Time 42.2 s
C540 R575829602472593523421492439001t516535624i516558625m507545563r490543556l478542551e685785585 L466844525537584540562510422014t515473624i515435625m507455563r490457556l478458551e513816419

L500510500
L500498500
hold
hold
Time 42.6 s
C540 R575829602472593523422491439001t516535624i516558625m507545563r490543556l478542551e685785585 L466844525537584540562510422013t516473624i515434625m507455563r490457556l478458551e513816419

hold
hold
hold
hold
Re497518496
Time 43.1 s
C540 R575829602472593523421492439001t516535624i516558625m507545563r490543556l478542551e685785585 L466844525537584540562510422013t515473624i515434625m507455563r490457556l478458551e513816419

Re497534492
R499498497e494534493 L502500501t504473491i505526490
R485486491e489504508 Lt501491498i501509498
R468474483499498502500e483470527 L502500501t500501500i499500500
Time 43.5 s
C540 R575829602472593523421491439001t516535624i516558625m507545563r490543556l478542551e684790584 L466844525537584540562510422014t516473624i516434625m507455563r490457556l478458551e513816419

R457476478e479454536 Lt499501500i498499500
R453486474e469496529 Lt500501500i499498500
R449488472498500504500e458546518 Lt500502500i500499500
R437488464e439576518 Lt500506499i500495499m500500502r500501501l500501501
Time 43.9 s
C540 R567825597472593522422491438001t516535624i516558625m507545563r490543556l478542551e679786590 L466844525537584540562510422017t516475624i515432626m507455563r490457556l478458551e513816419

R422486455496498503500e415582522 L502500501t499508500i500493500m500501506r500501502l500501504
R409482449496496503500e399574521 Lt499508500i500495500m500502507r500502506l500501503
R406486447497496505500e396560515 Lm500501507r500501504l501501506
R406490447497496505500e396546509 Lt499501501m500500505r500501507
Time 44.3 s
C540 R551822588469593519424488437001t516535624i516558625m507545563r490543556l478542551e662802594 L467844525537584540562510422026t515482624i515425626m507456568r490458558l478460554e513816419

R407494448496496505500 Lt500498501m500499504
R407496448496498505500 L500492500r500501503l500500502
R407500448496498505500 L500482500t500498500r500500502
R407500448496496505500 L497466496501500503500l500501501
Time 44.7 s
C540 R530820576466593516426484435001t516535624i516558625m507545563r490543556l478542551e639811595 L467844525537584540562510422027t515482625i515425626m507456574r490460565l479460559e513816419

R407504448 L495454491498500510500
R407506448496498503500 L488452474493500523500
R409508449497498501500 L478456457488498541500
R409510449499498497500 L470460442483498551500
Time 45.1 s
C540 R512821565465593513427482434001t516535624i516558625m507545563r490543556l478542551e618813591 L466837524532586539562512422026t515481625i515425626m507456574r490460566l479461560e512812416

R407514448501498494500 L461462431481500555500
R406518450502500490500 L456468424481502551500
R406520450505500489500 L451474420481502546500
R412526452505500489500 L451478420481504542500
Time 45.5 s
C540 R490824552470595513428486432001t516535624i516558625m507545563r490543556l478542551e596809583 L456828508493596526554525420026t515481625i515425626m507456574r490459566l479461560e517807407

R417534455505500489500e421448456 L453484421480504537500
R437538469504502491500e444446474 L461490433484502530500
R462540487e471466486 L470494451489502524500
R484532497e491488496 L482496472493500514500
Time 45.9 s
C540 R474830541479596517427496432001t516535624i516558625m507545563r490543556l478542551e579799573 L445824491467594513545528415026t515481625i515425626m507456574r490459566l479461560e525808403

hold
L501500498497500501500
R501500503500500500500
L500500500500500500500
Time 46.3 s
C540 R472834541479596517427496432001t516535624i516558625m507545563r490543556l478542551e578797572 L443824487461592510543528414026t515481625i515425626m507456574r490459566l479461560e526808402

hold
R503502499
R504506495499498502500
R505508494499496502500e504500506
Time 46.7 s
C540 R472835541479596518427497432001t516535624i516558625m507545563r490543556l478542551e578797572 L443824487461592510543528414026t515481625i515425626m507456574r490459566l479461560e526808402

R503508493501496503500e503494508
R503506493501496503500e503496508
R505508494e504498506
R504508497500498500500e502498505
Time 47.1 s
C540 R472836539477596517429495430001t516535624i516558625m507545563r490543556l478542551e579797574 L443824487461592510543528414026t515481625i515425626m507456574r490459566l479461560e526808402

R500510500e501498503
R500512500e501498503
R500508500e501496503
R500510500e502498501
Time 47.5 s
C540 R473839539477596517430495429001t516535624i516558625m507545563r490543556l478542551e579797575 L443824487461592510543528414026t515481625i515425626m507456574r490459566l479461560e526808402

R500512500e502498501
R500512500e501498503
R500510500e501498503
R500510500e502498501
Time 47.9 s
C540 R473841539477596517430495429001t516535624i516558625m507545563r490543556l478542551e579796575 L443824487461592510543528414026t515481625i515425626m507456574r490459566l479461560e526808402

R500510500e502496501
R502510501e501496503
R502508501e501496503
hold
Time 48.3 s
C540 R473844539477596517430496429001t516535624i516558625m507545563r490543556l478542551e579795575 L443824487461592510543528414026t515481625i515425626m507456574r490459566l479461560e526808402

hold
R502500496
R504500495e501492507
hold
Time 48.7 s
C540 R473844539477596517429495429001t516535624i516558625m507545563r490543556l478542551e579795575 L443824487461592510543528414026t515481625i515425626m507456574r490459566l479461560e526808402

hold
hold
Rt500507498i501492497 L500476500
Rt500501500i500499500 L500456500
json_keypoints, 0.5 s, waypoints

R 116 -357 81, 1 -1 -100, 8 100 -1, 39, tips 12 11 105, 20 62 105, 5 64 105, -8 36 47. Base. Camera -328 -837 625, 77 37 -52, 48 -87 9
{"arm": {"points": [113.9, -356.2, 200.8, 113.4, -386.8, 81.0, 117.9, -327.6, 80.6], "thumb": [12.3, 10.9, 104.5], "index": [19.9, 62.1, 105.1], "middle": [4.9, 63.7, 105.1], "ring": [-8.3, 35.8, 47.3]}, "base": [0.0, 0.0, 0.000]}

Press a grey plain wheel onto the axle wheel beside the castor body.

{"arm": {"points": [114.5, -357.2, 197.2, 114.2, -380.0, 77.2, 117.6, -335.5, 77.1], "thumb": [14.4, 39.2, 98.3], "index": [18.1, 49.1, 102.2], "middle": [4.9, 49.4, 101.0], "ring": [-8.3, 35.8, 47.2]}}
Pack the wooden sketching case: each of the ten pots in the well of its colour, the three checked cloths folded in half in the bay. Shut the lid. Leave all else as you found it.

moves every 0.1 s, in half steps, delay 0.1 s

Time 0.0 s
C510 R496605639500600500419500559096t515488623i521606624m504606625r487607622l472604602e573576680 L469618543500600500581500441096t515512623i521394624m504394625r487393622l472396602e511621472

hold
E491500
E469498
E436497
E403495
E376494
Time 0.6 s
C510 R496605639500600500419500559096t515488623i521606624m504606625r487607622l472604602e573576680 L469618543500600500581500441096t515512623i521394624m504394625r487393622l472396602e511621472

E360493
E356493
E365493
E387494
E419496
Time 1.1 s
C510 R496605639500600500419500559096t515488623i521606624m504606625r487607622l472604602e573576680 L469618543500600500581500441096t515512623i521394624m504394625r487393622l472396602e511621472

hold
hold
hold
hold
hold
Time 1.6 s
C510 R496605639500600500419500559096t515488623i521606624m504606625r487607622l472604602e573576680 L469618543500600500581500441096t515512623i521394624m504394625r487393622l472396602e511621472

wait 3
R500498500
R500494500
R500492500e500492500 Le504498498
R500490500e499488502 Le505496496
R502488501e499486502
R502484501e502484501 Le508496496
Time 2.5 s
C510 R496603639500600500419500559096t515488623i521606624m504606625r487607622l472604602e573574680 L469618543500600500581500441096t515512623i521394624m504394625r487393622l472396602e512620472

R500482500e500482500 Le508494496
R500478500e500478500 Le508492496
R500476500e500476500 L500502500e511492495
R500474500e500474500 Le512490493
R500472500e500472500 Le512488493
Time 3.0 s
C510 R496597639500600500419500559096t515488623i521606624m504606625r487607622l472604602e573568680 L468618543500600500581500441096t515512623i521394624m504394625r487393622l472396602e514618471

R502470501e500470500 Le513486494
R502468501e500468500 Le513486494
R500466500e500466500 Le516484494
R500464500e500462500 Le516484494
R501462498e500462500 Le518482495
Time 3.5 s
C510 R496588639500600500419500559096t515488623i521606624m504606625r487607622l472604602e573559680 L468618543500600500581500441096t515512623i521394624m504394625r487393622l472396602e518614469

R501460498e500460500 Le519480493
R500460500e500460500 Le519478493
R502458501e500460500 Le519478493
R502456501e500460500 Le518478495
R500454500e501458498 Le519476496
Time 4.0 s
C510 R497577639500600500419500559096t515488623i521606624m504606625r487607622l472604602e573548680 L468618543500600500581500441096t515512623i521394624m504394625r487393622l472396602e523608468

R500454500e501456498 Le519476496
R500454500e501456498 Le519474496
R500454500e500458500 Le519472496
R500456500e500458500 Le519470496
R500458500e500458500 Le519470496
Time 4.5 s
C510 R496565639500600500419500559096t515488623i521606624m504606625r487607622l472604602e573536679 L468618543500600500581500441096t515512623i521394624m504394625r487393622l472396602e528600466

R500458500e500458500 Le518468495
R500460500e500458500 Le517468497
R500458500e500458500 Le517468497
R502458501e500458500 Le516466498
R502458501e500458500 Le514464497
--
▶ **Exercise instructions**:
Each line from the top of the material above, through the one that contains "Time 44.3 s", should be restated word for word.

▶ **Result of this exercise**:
Time 42.2 s
C540 R575829602472593523421492439001t516535624i516558625m507545563r490543556l478542551e685785585 L466844525537584540562510422014t515473624i515435625m507455563r490457556l478458551e513816419

L500510500
L500498500
hold
hold
Time 42.6 s
C540 R575829602472593523422491439001t516535624i516558625m507545563r490543556l478542551e685785585 L466844525537584540562510422013t516473624i515434625m507455563r490457556l478458551e513816419

hold
hold
hold
hold
Re497518496
Time 43.1 s
C540 R575829602472593523421492439001t516535624i516558625m507545563r490543556l478542551e685785585 L466844525537584540562510422013t515473624i515434625m507455563r490457556l478458551e513816419

Re497534492
R499498497e494534493 L502500501t504473491i505526490
R485486491e489504508 Lt501491498i501509498
R468474483499498502500e483470527 L502500501t500501500i499500500
Time 43.5 s
C540 R575829602472593523421491439001t516535624i516558625m507545563r490543556l478542551e684790584 L466844525537584540562510422014t516473624i516434625m507455563r490457556l478458551e513816419

R457476478e479454536 Lt499501500i498499500
R453486474e469496529 Lt500501500i499498500
R449488472498500504500e458546518 Lt500502500i500499500
R437488464e439576518 Lt500506499i500495499m500500502r500501501l500501501
Time 43.9 s
C540 R567825597472593522422491438001t516535624i516558625m507545563r490543556l478542551e679786590 L466844525537584540562510422017t516475624i515432626m507455563r490457556l478458551e513816419

R422486455496498503500e415582522 L502500501t499508500i500493500m500501506r500501502l500501504
R409482449496496503500e399574521 Lt499508500i500495500m500502507r500502506l500501503
R406486447497496505500e396560515 Lm500501507r500501504l501501506
R406490447497496505500e396546509 Lt499501501m500500505r500501507
Time 44.3 s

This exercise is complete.